Wednesday, January 22, 2014

Mini cars aren't so safe? Are you surprised?

The Insurance Institute for Highway Safety tested mini cars--cars like the Honda Fit--and the ratings were not favorable.  This doesn't actually surprise me.

I had a 1999 VW Golf GLS, which was about the same size as many of the cars in this category, but it was around 2800 pounds, probably 600 pounds heavier than most.

When I was looking for another car, I considered the category because of the size.  However, I couldn't find one with rear wheel disc brakes or other realistic safety items or features.  I quickly abandoned the category as unfit, at least, for me.

Over the time I've owned the various Volkswagen models (1985, 1986, 1990, 1999, 2012), the size of the Golf has increased quite a lot, and yet, it's still not a huge car on the outside, even though the inside is much bigger than you would expect.

It's obvious from the weight that there is much more in the car than the engine and transmission.  For small cars, Volkswagen has often done more than the typical economy car maker to safeguard passengers.  The passive knee pad was an early innovation that seems to have gone away but had its time and place.

I'm going to be rude because it seems as though someone gets behind the wheel of an SUV and loses their ability to think.  They seem to be more aggressive (especially early Ford Explorer drivers), and do stupid actions that they wouldn't normally do with anything else, thinking that the vehicle was made for ridiculous maneuvers that you would only see in movies.
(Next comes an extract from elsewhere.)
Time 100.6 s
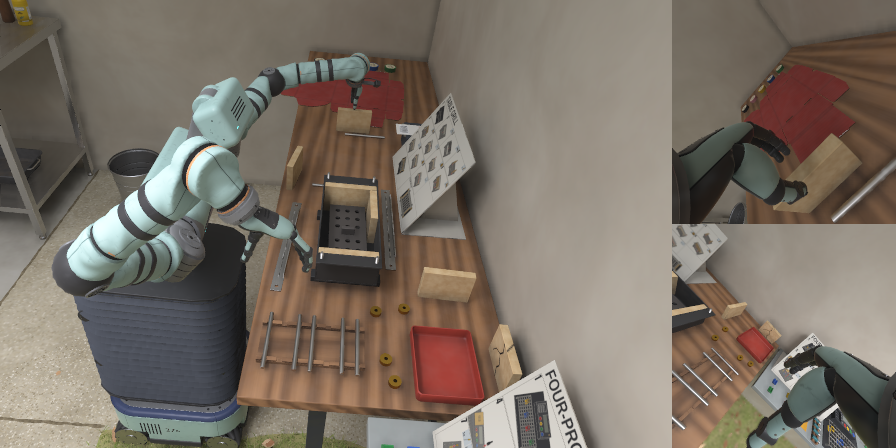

I've driven one Jeep Grand Cherokee, one Chevrolet Suburban (which hardly seems an SUV), and a Jeep CJ5.  They seemed better in the slow lane, as the center of gravity was too high to keep the vehicle steady in curves and turns.

So, taking a mini car like a Mazda 2 up against a Jeep Grand Cherokee, which isn't all that steady isn't for the timid.  (Remembering someone telling me that his friend's mum took their Hummer H2 (not the craptacular GM platform) through a fast food drive-thru and ran over a number of things makes me wonder if the H2 would just crush the Mazda 2 in traffic.

If the Mazda 2 could have been configured with safety gear, I really would have considered it.  However, it and the others were too much like the flimsy European cars of the 1970s, like the Renault 5 or Fiat 128.  They may pass government safety standards but the federal government has been slow to move those standards in order to pacify the auto industry.

I wonder what sort of results the Germans would get in the same tests.  Audi, Mercedes-Benz, and Volkswagen all have much smaller cars that never arrive in the U.S.A.  I'm sure it's difficult to make money on them, so they will likely never see this country.